Wie man solche Ideen viel wirksamer nutzen kann, beschreibt er
in Neutron Star (IIRC). Wie man eine Idee bis zum letzten
Blutstropfen aussaugen kann, und das auf kleinstem Raum hat
Heinlein in ‚All you Zombies‘ gezeigt.
die Puppetiers werden ebenfalls
schwach dargestellt (Nessus und der Hinterste sind praktisch
identisch).
Was heißt hier schwach dargestellt?
Nessus und der Hinterste sind praktisch identisch.
Bei dir klingt es so, als würde es dich stören, daß er die
Charaktere nicht so ausführlich beschreibt oder Unterschiede
herstellt.
Allerdings. Was nützt ein neue Rasse, wenn alle Mitglieder
dieser Rasse identisch sind? Das bringt nicht mehr als ein
beliebiger anderer, menschlicher Charakter.
In ‚Startide Rising‘ hat das wichtigste Raumschiff eine
Besatzung, die aus drei Menschen, einem Schimpansen und (IIRC)
~300 Delphinen besteht. Wie interessant wäre es wohl, wenn das
alles nur Fische wären?
Besser noch sind Vinges Tines, die auf
einer für Niven typischen Idee beruhen, aber in all ihrer
mentalen Einzigartigkeit plausibel beschrieben werden, ohne die
Erzählung durch pseudowissenschaftliche Abhandlungen zu
unterbrechen.
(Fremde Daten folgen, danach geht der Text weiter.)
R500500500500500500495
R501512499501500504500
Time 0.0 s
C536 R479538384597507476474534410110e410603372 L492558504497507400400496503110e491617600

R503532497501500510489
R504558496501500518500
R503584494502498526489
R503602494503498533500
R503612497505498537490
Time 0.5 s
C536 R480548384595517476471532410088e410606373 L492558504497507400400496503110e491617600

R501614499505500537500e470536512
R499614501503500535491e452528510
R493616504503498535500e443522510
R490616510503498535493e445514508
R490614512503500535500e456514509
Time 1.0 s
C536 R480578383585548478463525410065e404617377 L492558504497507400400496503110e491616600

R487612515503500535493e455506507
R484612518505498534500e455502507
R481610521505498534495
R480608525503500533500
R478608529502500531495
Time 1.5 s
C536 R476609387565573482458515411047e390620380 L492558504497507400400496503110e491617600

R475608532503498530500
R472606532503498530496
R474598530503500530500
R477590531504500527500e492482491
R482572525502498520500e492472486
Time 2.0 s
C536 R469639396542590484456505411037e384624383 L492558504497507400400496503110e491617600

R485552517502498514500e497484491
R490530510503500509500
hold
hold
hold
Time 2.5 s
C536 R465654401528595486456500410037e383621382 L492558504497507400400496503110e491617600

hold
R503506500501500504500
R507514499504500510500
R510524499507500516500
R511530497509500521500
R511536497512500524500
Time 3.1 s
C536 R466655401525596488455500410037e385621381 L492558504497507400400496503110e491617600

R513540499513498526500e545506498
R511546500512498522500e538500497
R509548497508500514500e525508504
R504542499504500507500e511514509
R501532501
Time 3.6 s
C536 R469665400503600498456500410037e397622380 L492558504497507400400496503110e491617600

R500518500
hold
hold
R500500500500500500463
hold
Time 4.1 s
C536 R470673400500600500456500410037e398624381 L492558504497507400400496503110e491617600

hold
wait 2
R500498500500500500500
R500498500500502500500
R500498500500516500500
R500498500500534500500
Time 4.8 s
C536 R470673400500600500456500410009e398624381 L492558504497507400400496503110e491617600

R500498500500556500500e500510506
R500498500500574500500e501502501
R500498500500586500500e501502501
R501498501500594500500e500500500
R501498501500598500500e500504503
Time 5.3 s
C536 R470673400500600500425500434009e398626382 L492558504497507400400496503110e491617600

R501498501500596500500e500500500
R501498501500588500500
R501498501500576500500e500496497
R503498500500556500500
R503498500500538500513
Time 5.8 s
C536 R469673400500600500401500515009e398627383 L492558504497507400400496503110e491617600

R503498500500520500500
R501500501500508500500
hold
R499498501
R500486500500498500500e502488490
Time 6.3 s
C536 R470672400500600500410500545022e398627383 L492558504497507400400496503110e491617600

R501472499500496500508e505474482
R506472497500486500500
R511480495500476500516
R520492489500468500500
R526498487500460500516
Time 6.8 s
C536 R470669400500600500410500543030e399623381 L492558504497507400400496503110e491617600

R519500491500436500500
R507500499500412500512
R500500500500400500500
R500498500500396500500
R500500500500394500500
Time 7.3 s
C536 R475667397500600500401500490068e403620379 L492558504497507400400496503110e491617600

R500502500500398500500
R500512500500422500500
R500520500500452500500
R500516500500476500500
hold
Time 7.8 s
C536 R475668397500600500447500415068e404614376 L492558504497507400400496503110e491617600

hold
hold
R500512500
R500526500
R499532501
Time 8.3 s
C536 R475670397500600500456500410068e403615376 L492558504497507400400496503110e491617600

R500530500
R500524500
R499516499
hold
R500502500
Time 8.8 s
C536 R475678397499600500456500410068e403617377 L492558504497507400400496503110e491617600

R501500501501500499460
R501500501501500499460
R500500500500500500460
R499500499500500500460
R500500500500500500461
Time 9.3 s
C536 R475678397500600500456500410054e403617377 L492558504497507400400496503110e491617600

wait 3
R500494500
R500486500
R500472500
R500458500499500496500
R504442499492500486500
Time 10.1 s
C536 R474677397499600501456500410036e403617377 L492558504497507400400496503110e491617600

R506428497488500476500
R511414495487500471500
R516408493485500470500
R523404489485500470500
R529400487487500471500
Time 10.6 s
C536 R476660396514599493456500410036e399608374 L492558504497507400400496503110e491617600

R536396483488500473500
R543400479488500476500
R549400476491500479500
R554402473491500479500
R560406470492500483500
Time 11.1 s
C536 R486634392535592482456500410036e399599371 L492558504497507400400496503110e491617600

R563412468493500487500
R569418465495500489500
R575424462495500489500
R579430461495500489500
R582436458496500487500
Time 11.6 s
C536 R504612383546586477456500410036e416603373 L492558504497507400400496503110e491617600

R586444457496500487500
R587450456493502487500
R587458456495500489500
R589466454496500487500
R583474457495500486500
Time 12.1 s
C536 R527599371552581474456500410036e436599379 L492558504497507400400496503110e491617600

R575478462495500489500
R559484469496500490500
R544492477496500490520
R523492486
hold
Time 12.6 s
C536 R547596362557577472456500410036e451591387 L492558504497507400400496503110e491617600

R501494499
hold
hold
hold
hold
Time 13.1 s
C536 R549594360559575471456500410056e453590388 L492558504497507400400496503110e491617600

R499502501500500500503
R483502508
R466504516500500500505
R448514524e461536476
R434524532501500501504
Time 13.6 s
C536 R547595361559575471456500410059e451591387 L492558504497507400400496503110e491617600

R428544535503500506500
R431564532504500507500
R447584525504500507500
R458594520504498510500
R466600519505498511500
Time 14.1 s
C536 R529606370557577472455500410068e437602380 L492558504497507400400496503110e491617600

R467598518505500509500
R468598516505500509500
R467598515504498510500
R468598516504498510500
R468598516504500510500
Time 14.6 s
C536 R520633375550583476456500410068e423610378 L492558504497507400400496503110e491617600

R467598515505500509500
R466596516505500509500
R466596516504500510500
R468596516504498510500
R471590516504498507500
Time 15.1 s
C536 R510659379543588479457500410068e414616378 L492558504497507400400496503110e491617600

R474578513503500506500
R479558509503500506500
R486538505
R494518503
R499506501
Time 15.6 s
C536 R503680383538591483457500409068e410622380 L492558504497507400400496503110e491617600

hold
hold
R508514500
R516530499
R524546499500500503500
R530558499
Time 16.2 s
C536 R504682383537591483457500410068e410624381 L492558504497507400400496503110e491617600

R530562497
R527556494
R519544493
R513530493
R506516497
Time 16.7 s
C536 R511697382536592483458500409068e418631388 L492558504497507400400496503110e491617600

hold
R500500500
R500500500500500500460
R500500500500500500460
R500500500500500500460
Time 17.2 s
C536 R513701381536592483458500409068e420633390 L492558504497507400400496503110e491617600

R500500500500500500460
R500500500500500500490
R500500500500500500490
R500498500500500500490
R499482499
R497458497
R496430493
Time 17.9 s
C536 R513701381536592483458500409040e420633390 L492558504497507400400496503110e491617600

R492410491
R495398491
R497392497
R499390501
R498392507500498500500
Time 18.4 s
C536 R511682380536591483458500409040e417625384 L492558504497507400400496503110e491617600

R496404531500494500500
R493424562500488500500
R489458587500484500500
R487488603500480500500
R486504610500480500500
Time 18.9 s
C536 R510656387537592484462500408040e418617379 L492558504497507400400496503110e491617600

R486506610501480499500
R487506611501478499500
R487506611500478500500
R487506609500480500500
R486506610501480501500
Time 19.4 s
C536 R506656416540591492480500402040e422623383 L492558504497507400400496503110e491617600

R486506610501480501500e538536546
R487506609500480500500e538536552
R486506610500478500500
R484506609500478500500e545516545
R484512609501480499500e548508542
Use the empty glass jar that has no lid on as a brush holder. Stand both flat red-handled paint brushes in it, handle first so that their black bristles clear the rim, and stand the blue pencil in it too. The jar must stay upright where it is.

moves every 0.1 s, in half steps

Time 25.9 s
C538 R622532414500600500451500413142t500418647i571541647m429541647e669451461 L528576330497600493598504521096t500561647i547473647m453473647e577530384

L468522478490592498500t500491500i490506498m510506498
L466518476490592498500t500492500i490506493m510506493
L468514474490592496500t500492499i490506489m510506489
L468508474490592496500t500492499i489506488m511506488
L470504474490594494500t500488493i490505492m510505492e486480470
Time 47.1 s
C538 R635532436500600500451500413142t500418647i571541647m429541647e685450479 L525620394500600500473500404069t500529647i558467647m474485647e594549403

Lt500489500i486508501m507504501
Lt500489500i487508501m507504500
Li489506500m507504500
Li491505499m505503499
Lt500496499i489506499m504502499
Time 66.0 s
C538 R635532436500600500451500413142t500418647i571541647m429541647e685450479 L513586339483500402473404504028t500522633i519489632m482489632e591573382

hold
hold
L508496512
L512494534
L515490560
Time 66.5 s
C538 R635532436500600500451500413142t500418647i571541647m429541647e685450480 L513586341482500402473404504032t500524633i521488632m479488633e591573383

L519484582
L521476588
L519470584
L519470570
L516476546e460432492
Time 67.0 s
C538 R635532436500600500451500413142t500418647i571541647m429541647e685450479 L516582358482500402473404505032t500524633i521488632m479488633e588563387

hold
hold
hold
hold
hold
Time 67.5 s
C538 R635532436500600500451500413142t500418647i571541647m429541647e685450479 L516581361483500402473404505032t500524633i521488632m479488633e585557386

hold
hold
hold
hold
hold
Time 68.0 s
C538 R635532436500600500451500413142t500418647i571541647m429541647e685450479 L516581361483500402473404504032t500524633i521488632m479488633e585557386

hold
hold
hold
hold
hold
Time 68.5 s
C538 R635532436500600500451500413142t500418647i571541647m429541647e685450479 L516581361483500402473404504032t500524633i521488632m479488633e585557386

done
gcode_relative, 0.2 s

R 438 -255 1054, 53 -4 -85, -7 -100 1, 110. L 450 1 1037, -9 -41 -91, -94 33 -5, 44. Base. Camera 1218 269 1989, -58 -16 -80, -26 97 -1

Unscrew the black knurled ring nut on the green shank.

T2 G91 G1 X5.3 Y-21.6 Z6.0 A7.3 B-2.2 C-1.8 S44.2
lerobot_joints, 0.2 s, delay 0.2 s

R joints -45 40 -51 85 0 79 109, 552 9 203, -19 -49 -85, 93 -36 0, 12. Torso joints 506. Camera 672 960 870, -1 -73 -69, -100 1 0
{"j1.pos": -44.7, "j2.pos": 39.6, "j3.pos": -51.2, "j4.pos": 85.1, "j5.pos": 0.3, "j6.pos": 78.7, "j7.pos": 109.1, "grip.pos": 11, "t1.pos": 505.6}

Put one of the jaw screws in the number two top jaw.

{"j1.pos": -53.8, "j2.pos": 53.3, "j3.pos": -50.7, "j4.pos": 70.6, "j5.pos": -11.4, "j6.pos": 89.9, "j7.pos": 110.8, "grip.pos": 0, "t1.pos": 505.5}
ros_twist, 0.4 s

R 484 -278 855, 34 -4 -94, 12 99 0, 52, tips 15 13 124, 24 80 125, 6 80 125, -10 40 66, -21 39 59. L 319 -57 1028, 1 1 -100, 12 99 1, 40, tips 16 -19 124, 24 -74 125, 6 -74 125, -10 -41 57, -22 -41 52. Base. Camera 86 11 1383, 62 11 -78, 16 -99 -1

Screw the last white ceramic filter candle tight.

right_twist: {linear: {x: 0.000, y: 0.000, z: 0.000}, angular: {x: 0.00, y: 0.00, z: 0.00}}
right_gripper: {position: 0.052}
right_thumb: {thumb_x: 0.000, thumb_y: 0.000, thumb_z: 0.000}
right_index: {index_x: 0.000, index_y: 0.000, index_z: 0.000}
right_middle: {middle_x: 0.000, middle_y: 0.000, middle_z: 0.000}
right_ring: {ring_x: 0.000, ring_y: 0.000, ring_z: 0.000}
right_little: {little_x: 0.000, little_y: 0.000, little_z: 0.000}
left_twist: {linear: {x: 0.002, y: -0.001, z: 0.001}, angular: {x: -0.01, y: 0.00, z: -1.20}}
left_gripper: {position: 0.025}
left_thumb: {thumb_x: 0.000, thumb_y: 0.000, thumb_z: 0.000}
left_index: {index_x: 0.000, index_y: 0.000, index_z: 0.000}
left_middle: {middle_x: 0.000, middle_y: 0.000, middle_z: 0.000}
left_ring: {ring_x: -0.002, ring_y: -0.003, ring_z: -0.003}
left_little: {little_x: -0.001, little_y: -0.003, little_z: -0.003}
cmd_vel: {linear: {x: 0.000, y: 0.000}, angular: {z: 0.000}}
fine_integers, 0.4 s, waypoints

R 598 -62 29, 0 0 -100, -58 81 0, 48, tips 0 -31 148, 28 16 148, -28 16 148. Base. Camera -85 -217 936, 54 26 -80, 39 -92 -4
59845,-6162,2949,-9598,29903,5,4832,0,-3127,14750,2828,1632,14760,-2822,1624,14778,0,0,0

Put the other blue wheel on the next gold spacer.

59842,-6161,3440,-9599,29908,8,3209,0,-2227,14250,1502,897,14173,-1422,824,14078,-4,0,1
Ich kann mich nicht an einen Charakter erinnern,
der mich so fasziniert wie Steel. (Das kann aber auch an meinem
schlechten Gedächtnis oder der leeren Weinflasche liegen.)
Dazu kann:ich nur sagen: Ich habe es soooooooooooooooooo satt,
SF zu „genießen“, in denen die Autoren nach diesem ewig
währenden literarischen Strickmuster die Charaktere bis zum
Erbrechen beschreiben und dabei ganz vergessen, daß sie SF
machen - das führt dann oft dazu, daß die SF nur eine ganz
normale Geschichte vor buntem Hintergrund ist.
OK, Du sprichst hier mehrere Dinge an:
- Ich mag tendenziell eher Bücher (und Filme), in denen es
kracht und blitzt, will also auf keinen Fall eine überzogene
Charakterisierung. Trotzdem kann eine solche an sich niemals
falsch sein, nur zu ausführlich.
- Nur weil etwas ein bewährtes literarisches Muster ist, muß
es nicht schlecht sein.
- Du behauptest, daß SF auf Charakterisierung verzichten kann.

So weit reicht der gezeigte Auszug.